Lokesh's brow wrinkled. "On the outside," he said with difficulty, as though the words caused him pain, "the last time anyone saw it, it looked like a silver gau. Open it and there is a finely carved basket of jade, and inside that a place for a prayer."

 

 

The last boy's shirt, Kublai's shirt, had been torn, he remembered as he played the image from the Ministry steps over in his mind. Like that of Alta and Suwan.

 

 

"That's what you came for?" Shan asked. "This Jade Basket? Is that what you must take back?" Is that what Lau died for? he almost asked. For an artifact? There were symbols, he knew, objects of great power, of great veneration, for which devout Buddhists would gladly give their lives to protect. Indeed, dying for such objects would add great merit for the next incarnation.

 

 

"It's not safe to speak about it," Lokesh said, still shaking his head. "If you don't know how to approach it, then the closer you get, the farther it is." He looked up at Shan, clearly struggling painfully with something inside. "Don't—" His voice choked off and he stared at the bell with a doleful, perplexed expression.

 

 

"Did Lau have it?
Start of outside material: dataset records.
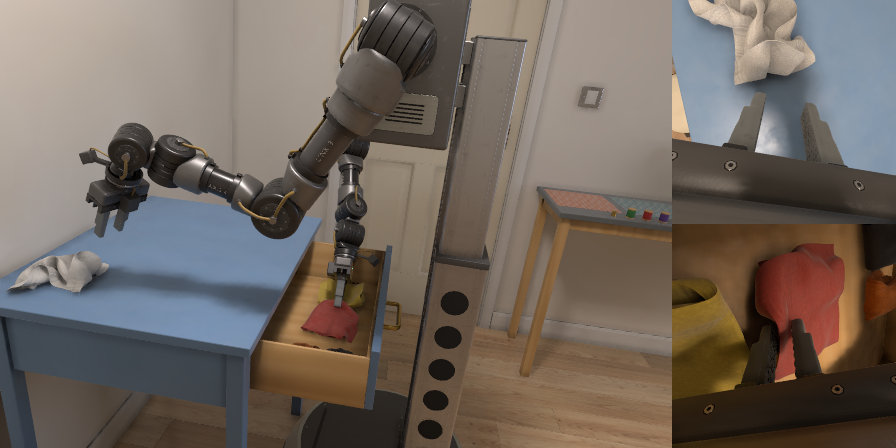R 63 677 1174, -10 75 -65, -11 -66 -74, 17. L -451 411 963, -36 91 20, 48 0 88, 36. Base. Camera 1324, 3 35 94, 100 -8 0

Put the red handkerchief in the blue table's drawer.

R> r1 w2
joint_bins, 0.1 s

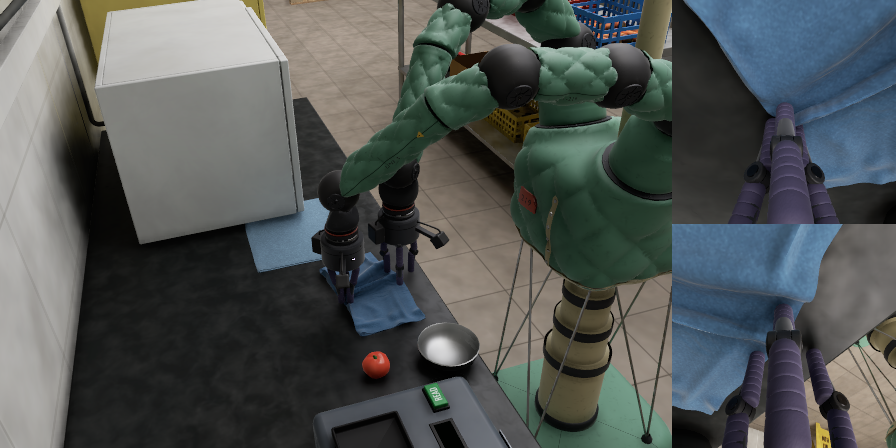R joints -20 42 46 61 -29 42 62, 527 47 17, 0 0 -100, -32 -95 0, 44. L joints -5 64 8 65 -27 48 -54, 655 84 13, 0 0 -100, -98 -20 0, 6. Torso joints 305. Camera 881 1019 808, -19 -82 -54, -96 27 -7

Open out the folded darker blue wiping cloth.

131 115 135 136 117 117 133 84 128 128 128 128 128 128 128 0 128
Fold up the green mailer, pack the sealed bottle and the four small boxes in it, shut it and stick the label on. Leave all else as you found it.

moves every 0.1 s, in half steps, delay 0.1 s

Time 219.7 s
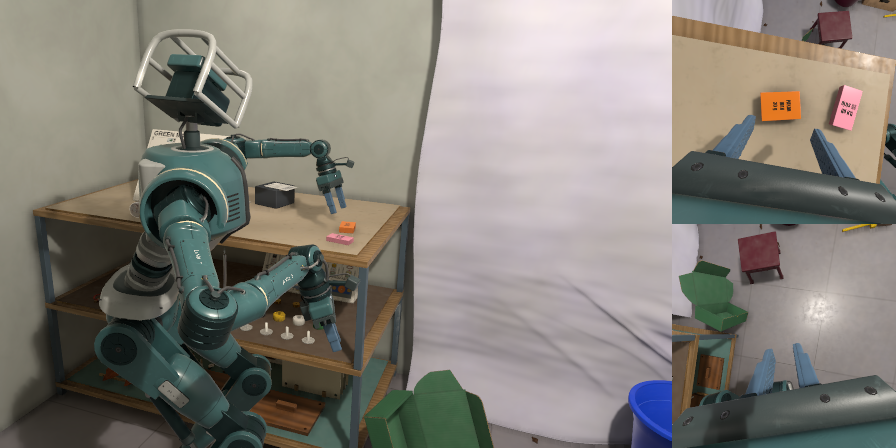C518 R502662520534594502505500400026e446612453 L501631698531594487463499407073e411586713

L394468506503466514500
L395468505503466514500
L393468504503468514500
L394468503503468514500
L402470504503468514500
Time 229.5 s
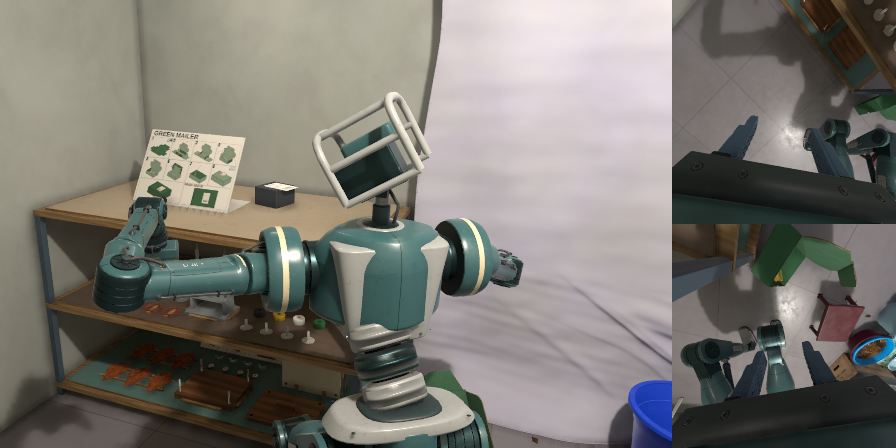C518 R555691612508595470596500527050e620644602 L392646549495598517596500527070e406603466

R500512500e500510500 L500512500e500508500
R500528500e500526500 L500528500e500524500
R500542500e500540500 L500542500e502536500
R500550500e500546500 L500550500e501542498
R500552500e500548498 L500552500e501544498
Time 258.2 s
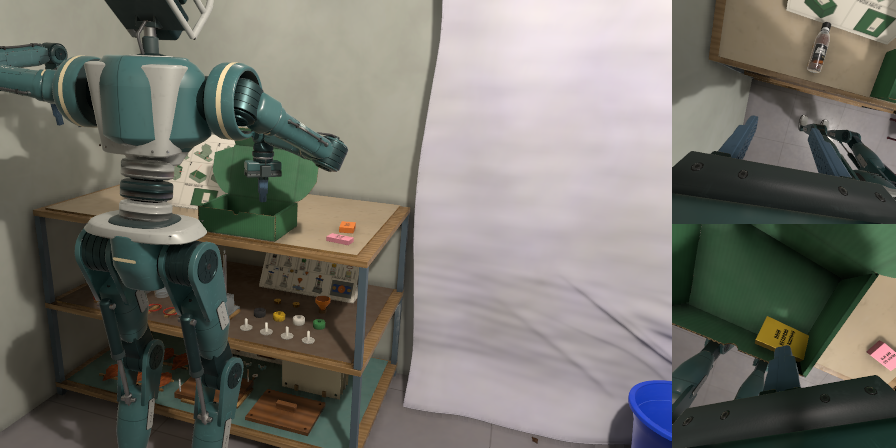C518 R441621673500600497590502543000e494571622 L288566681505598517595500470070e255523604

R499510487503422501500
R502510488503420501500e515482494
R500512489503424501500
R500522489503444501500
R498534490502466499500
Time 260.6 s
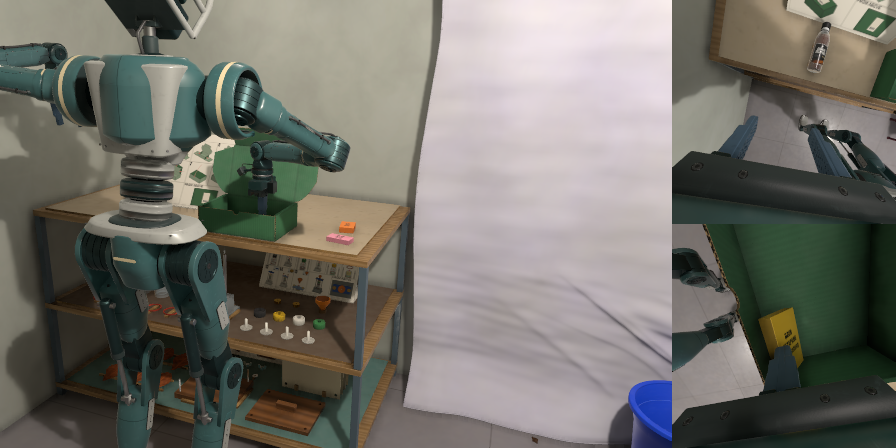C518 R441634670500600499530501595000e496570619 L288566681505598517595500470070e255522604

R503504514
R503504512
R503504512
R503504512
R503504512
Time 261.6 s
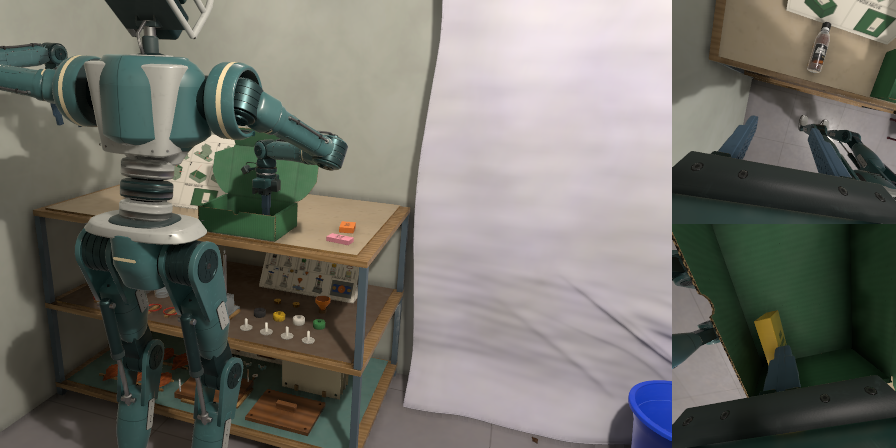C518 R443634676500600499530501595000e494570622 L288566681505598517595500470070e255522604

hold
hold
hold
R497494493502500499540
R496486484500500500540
Is that why you came here?" Shan asked.

 

 

But Lokesh just stared intensely at the bell in his hands. He seemed beyond hearing again.

 

 

Shan walked about the office, then stood in the doorway, surveying it. Xu had been here. Public Security had probably been here. Managing Director Ko had certainly been here. Xu had taken what seemed to be Lau's personal effects. But Lokesh had found two more, he believed, the ball of thread and bell. They had been hidden in plain sight, camouflaged with her cultural instructional materials. From behind him in the hallway he heard the Mao speaking to Jakli, pointing to something on the office opposite Lau's. He stepped to the other side of the hall to investigate. The Mao was pointing to a handwritten sign taped to the glass on the door. In two-inch characters someone had written one of the Great Helmsman's most famous slogans. Religion is the Opiate of the Masses. There was a nameplate on the door. Committee Chairman Hu, it said. Shan remembered the plump, worried Han teacher he had met at Glory Camp.